Six-year-old Abby had been medically fragile, overcoming heart surgery and oral motor concerns. Mom had done a great job supporting and feeding her daughter over the years, but now at age six, the feeding practices that served them well were holding Abby back.

What can you do if you suspect you are stuck with feeding?

  • •  Utilize the team, bring in the latest information you are working from. Perhaps the advice from two months ago is no longer appropriate.
  • •  Find out if your child has adequate nutritional reserves to handle changes in feeding.
  • •  When appropriate, optimize feeding on a schedule, work on family meals. This will be the framework that will help Abby’s parents feel secure moving forward.
  • •  Explore your fears. Is it hard to let go of your notion of your child as medically fragile or incapable of feeding herself? Are you worried about a feeding tube? Voice your fears to the team. Believe them if they reassure you. (This assumes you have a good working relationship.)
  • •  Do you believe that if you pressure or push your child to eat more that they will grow better? Has this worked? Ask your feeding team to explain why pressure with feeding often backfires. (Studies show that overall, children who are pressured to eat do less well with eating and grow more slowly.)
  • •  Make sure that all care-givers involved are on the same page with any upcoming feeding changes. If Dad refuses to feed Abby, but Mom caves in, things won’t change.
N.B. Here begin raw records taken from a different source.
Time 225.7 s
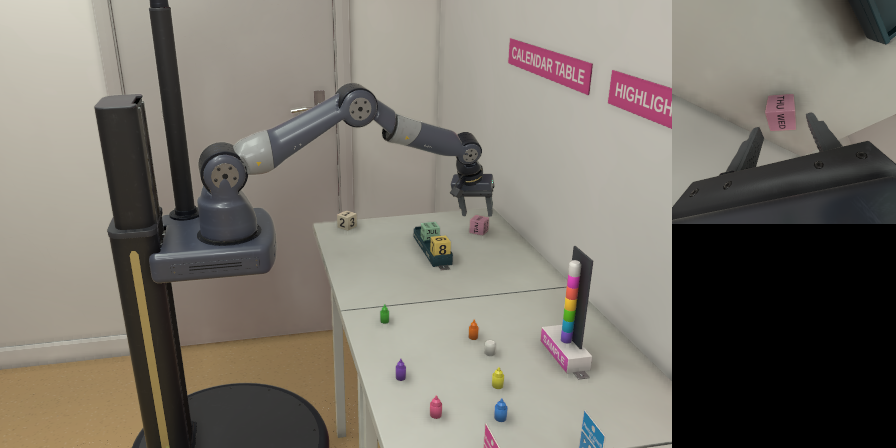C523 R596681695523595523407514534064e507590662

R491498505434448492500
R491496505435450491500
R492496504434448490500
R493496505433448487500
  • •  Find a behaviorist or feeding specialist to work with. Get specific about how you are feeding. Are you eating with your child? Are you minimizing distractions? What kind of chair are you using? Is there a footrest, or soft belts to help center and focus your child? Bring in your utensils and plates. Sometimes having the right fork can make a huge difference.
  • •  What are you getting from feeding? Perhaps Abby and her mom get special cuddle time during meals? Explore, find other ways to connect, maybe keep the rituals if there is no harm, but be honest about your motivation. (My own daughter was not cuddly, so I held on to that last nighttime bottle longer than I “should” have, but there was no harm to her eating or health, and I needed that cuddle time! Eventually it became clear that it was time to give up the bottle and we did.)
  • •  Use your discipline techniques that work to enforce and teach behavior at the table. Be calm. Discipline behavior and not what or how much the child is eating. Ask the team or other parents for some ideas on this.
  • •  Center yourself before a meal. Food, nourishment, the “threat” of a “failure to thrive diagnosis,” and behavior challenges can all combine to make mealtime a high-stress, high-anxiety experience. Your child will pick up on this. Sit down, take a few deep breaths. Try to be pleasant and calm.
  • •  Have a game plan for making changes. Some thoughts for Abby who has the understanding and skills to work on change:
  • •  Start with breakfast (you know more snacks and meals are coming.) Be calm but firm with expectations. Do not feed Abby.
  • •  Be very reliable about offering balanced foods, with a mix of finger foods and spoon foods every 3-4 hours.
  • •  Get support. Check in with your team. If intake truly is a concern and she eats well for others in the care team, consider sharing duties during the transition.
  • •  Watch for small victories, but celebrate them in your head. Some kids view any praise or reward as pressure and will back off. Tailor your approach to what works with your child.
  • •  If positive reward works well, go for it. For Abby, all the offers of stickers and cheering may have slowed things down. Having the calm expectation of mastery might help.
  • •  Don’t focus on who is eating what. Talk to Dad or Big Sis. Abby might just pick up that spoon when no one is looking.
  • •  Give the new plan at least three days and longer if Abby has the nutritional reserve! Many parents lose their nerve about twenty minutes into a meal…
  • •  Understand normal growth and development (See chapter 2 of Child of Mine online at www.ellynsatter.com) so that you know it’s normal to eat small amounts some meals, and larger amounts at others. Allow children the time and space to learn to tune in to hungry and full if they are able. (Children with pain, or other underlying medical issues may have a harder time with this.)